Non-Somali workers protest special accommodations for Muslims in Grand Island, Ne. (Grand Island Independent, via AP)
Like many local law enforcement offices around the country, the sheriff’s department in Outagamie County, Wisc., reports suspected illegal immigrants to I.C.E. through the Criminal Alien Program. But the Appleton Post Crescent reports that many of the people on the list of 352 names the department turned over to federal authorities over a 17-month period were not illegal immigrants at all. Some were U.S. citizens, some legal immigrants. In an ironic twist, one of the arrestees was actually a Native American.

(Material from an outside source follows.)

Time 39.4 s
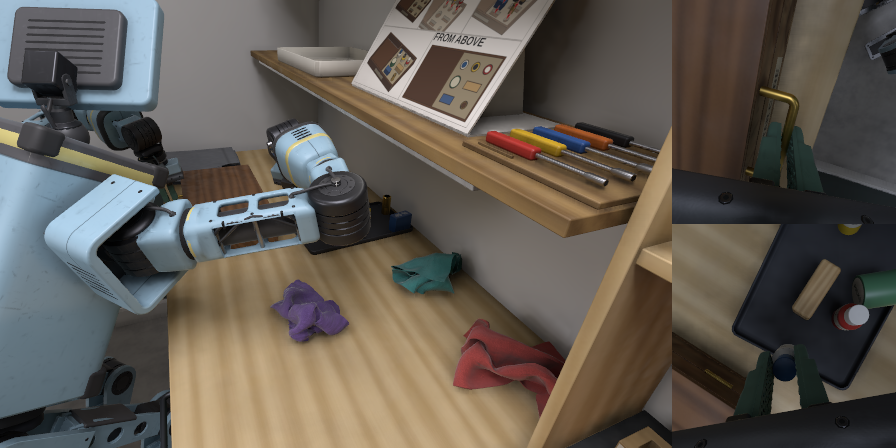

The stated goal of the Protect Citizens and Residents from Unlawful Raids and Detention Act, a Senate bill sponsored by Ted Kennedy (D-Mass.) and Robert Menendez (D-N.J.) is to prevent this sort of thing. Though it’s likely the bill’s actual goal is to prevent embarrassing immigration raids from taking place, findings like those in Appleton add urgency to the measure.
Meanwhile, it appears that immigration raids do not even have the effect of removing illegal immigrants from the country. Two years after a raid on a Swift & Co. meatpacking plant, in Nebraska, the Grand Island Independent reports, immigrant workers are back on the job, though the community remains skittish. As in Postville, Iowa, tensions are arising between whites and Latinos in Grand Island and the Somali refugees–in the country legally–who arrived to replaced arrested workers.
1 response so far ↓
1 Milton Smith // Oct 20, 2008 at 5:19 am
Legal citizens and native Indians should be able to prove their citizenship. All illegals must be deported!!